IPO後にセカンドファイナンスを実施した企業は全体の約1割にとどまっているというデータもあり、上場メリットを生かしたスケールができていないという現状があるのです。
本来は上場後も一定サイズの資金調達をして、上場前のP/L至上主義から、ROIC(投下資本利益率)やROE(自己資本利益率)やROI(投資利益率) などの資本収益性を意識したB/S志向の経営に移行していくのが理想です。
本来はIPOで調達した資金を活用して資本コストと資本収益性の観点を踏まえた経営に移行するべき局面なのに、スモールIPOではそもそも活用すべき資本が小さく、P/Lしか見えない近視眼的な経営から脱却しにくい傾向があります。
現在東証では、グロース市場の「上場10年経過後の時価総額40億円以上」という上場維持基準の引き上げも検討しています。
上場前はVC (ベンチャーキャピタル)から選別され、上場時に証券会社から選別されるスタートアップは、上場後も投資家はもちろん市場からもさらに厳しく選別される可能性が浮上しているわけです。
スモールIPO自体に問題があるわけではありませんが、規模が小さいならなおさら、上場後も持続的に成長し選ばれる企業であり続けるための事業基盤と成長戦略は不可欠です。
そのためには、M&Aを活用した成長戦略に加え、非連続な成長の視野を持たせてくれる社外取締役を配置し、守りはもちろん攻めの機能を有するガバナンス体制などを備えることがカギになるでしょう。
加えて、優秀な人材を集め、そのモチベーションを維持していくことも重要です。
あるプライム上場企業では、中長期的なグループ業績拡大と企業価値の向上を目指して、有償ストック・オプションを取締役と執行役員に発行し、5年間にわたる業績目標条件と10年間の株価条件の権利行使条件を付けたインセンティブ報酬プランを発表しています。
プライム上場企業の事例ではありますが、上場前後の企業にも大変参考になる取り組みだと思います。
―近年は赤字上場が多い印象がありますが、その傾向は続いているでしょうか。
2024年に申請期の予想ベースの経常損益が赤字で上場した企業の社数は12社で、23年の10社と同程度となっています。
赤字上場は制度上可能ではありますが、ここにもスモールIPOと同様の課題があります。
赤字や利益水準が低い状態で上場した企業は、IPO時のオファリングサイズや時価総額が低いことが多く、上場後の投資家の評価が低迷し株価パフォーマンスも芳しくない傾向があります。
上場時点の利益水準が低いならなおのこと、上場後に早期に黒字化し、持続的な成長を達成できるだけの事業基盤を構築していく必要があります。
―近年は東証による上場プロセス見直しの動きも加速していますが、その影響は見られましたか。
2023年3月の規則改正で、グロース市場で上場時に時価総額250億円以上になると見込まれる場合には、上場時の公募が必須ではなくなりました。

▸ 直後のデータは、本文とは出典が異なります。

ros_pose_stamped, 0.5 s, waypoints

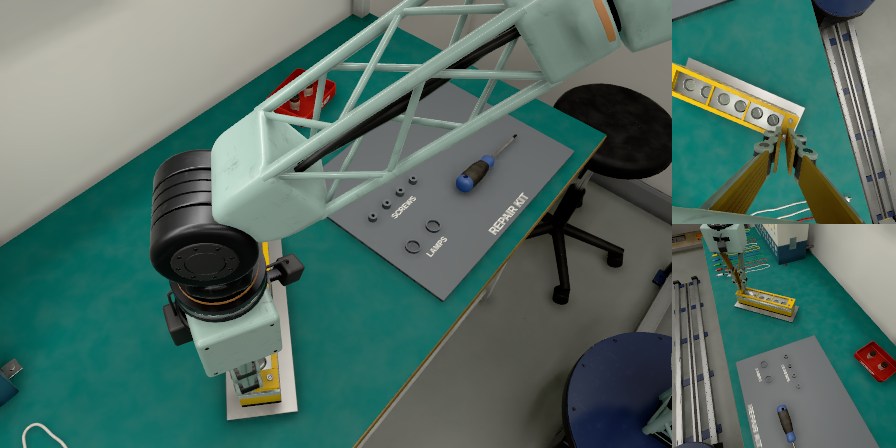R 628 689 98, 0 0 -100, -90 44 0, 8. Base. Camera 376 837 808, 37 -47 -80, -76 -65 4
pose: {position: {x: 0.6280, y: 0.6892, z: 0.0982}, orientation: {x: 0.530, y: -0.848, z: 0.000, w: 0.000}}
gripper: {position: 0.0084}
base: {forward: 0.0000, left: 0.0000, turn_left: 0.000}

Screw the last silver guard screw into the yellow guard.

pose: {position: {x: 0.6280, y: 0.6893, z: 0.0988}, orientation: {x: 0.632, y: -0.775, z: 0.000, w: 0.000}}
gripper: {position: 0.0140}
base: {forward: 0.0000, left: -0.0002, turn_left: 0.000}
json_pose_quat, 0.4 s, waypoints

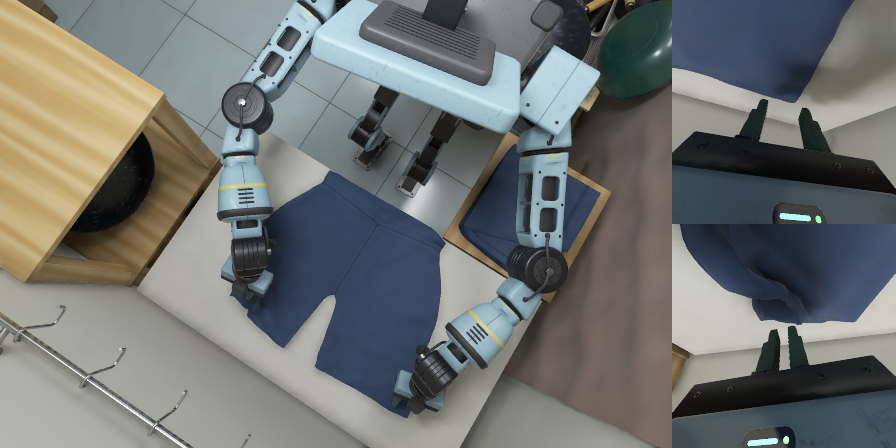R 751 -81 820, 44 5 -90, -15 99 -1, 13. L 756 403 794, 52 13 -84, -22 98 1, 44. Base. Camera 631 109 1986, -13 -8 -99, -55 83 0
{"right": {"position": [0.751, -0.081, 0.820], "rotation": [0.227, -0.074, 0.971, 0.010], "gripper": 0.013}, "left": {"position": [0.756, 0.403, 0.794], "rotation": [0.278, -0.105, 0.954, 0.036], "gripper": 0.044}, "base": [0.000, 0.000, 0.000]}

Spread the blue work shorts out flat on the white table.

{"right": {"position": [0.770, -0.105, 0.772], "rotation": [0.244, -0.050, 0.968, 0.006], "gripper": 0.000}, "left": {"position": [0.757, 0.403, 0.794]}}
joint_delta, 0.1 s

24年はこの改正を活用し、公募せずに上場した事例がありました。
改正以前はIPO時に一定の公募が必須だったために、上場を予定している企業は事業成長に必要な調達の先送りを余儀なくされるケースもありました。
この規則改正によって上場前でも必要なタイミングで柔軟に資金調達ができるうえ、IPO時に無理にファイナンスする必要もなくなったので、より柔軟な資本政策を取れるようになりました。
また、これまでは1か月程度必要だった上場承認日から上場日までの期間を、21日程度に短縮するS-1方式(承認前提出方式)を、半導体メモリー大手企業が初めて活用しました。
この新方式では、上場承認前に有価証券届出書を提出し、機関投資家に需要調査を実施できることから、仮条件や公開価格に市場の評価が反映されやすくなるメリットがあります。
加えて、上場までの期間が短縮されることで市場環境の変動リスクを抑えられることから、半導体のように市況のボラティリティの激しいセクターには特にメリットが大きくなります。
機関投資家向けレポートの準備が早まるなど事務負担が増すデメリットもありますが、今後も大型銘柄を中心に活用が期待されます。